Race Proceeds To Benefit Augusta Levy
WHEELING – Proceeds from this year’s Ogden Newspapers Half Marathon Classic Run and Walk will help the Augusta Levy Learning Center carry out its mission of helping children with autism reach their fullest potential and grow up to lead productive lives.
Organizers of the 37th annual distance race, set for May 24-25 on the streets of Wheeling, have chosen to partner with the North Wheeling center, marking the fourth year the Ogden race has donated its proceeds to a local charitable cause that benefits the area’s youth. The race in previous years has donated its proceeds and given support to the Miracle Field of the Ohio Valley and the Howard Corcoran Scholarship Fund through the Super Six Committee.
“Over the past three years, the race has been able to support projects that benefit the youth of the Ohio Valley,” said Perry Nardo, general manager of The Intelligencer and Wheeling News-Register. “Autism has become a growing concern in our nation, and we believe the support the race can give will be a springboard for the future advancement of their program.”
Fifteen children ranging in age from 17 months to 6 years old receive therapy at the center, which was the first of its kind in West Virginia when it opened in 2005. When they enter the program, most children are non-verbal, unable to communicate their most basic wants and needs – but Augusta Levy Learning Center Executive Director Kathy Shapell said two-thirds of Augusta Levy graduates are now achieving success in regular classrooms.
“We’re extremely grateful for the opportunity for this partnership, and we look forward to participating in the Ogden race activities,” Shapell said.

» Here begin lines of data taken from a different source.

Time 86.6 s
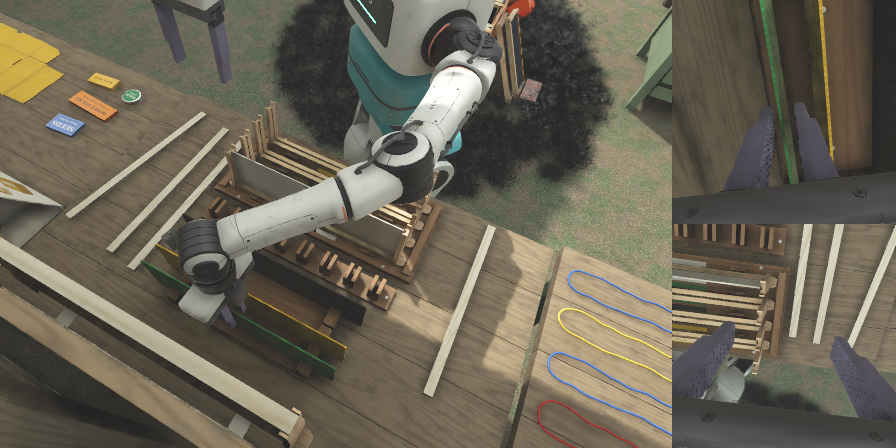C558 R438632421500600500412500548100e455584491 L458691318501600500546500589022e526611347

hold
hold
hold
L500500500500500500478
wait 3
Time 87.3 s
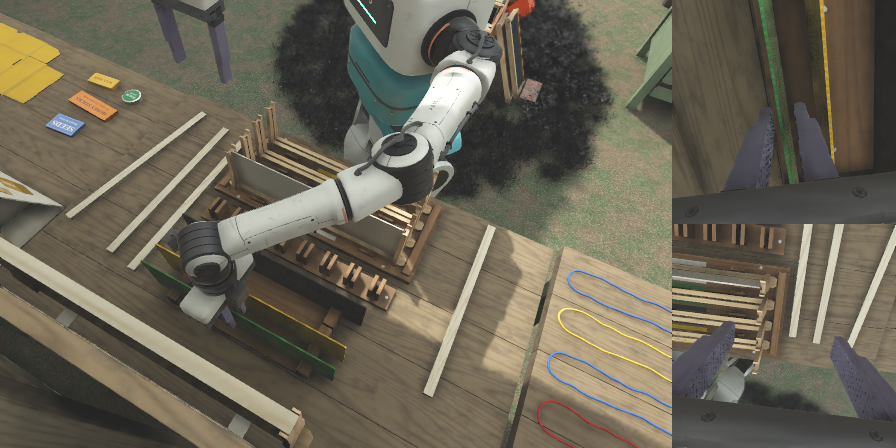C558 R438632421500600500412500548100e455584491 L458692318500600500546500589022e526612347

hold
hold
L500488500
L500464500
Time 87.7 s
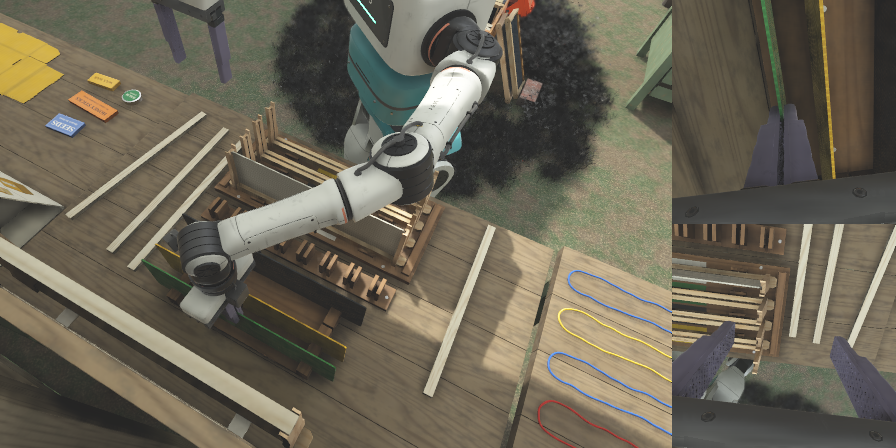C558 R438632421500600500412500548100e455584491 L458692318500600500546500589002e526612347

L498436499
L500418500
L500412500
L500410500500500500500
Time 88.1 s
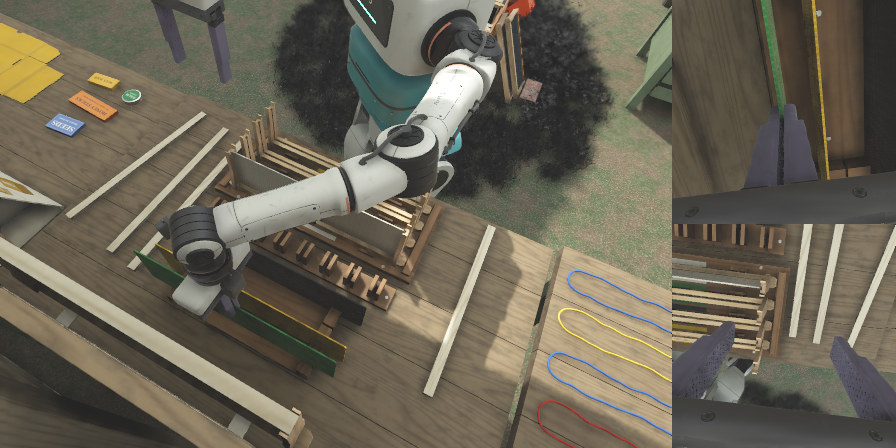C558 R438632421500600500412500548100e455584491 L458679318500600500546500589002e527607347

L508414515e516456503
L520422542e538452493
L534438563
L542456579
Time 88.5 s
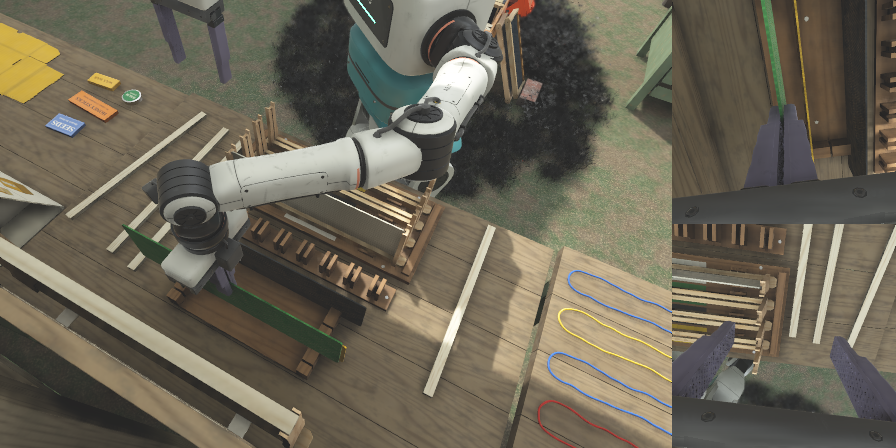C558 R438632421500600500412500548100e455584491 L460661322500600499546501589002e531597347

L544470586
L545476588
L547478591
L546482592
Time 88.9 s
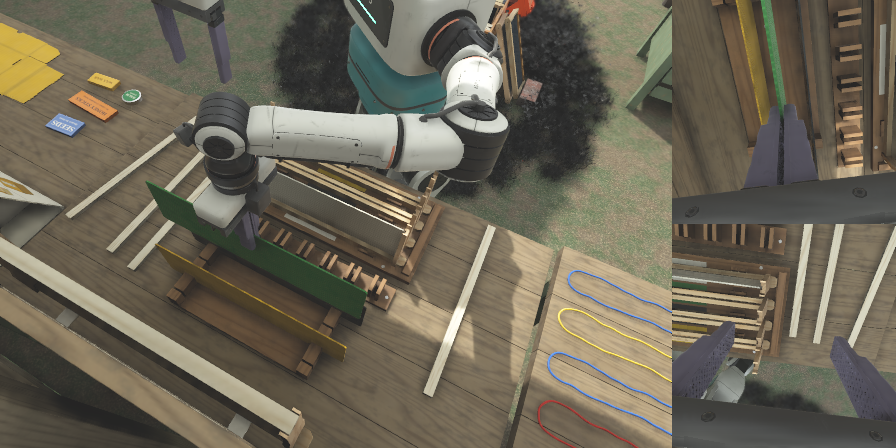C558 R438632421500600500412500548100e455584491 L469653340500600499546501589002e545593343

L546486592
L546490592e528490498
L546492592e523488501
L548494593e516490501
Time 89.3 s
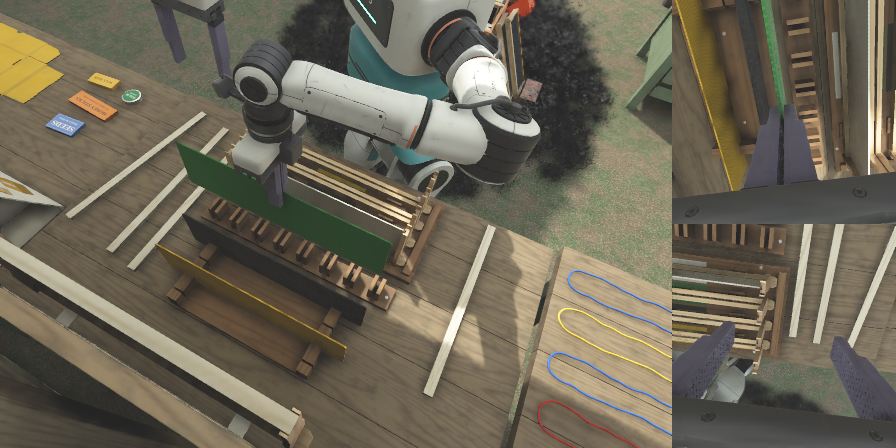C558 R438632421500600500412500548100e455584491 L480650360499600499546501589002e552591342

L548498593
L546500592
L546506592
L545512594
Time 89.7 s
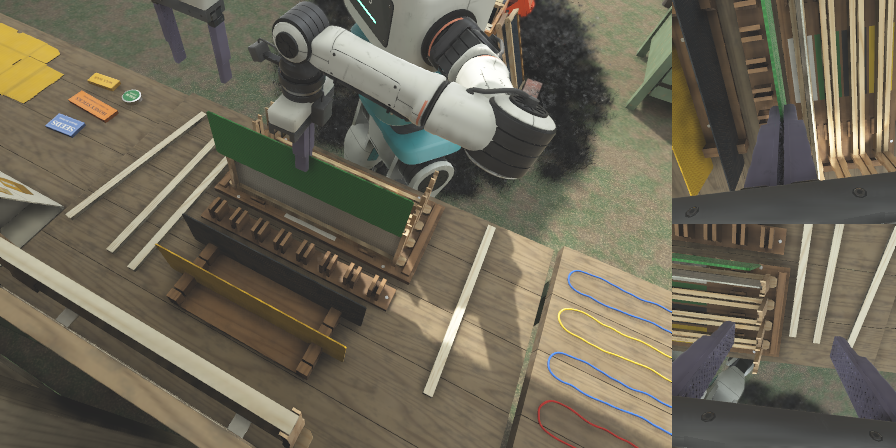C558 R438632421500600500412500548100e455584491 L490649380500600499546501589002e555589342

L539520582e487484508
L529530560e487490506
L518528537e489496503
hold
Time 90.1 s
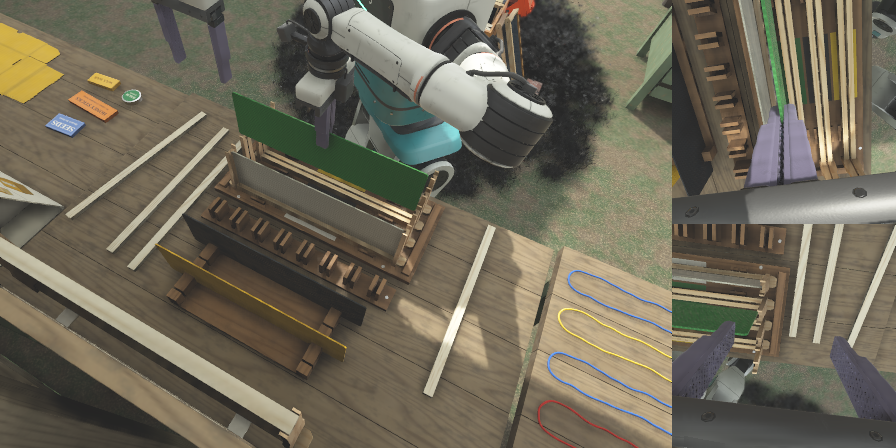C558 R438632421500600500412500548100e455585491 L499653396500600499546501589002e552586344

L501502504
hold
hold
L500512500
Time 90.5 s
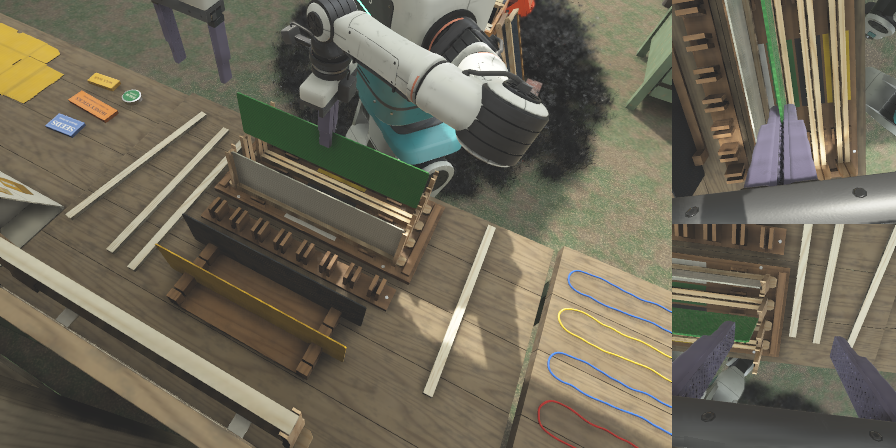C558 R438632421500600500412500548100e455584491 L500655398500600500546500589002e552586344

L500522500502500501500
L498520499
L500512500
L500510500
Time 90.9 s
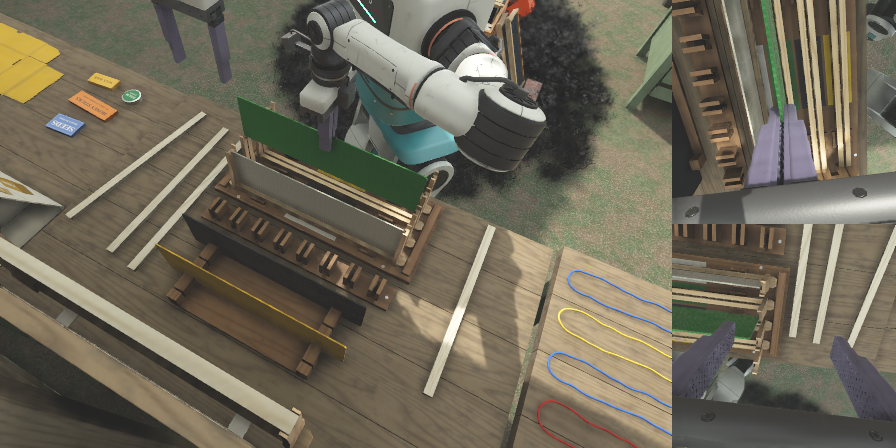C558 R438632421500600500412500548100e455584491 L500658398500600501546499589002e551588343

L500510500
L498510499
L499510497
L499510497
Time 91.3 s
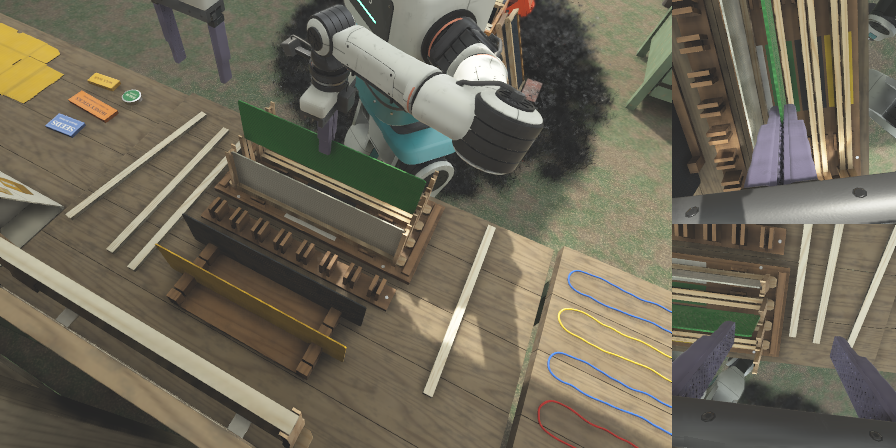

Race Director R. “Scat” Scatterday has personal knowledge of the center’s impact. He has a family member that went from being a completely non-communicative child to an inquisitive, active learner after going through the program.
“Consistent with the philosophy of the Ogden Half Marathon Classic, it’s an honor and a privilege to partner with this organization that has proven results and improves quality of life on an individual basis,” said Scatterday.
Augusta Levy uses the applied behavior analysis approach, which takes relatively simple, measurable behaviors and breaks them down into small steps taught through one-on-one instruction and positive reinforcement. Students receive 35 hours of therapy per week, year-round.
Shapell said the most rewarding part of her job is when the sounds of unbridled celebration that always accompany a child’s major breakthrough reach her office.
One of those priceless moments happened just recently with a young boy whose struggle with autism is compounded by fragile health. In January, he and his teacher set a goal for him to be able to walk by Christmas.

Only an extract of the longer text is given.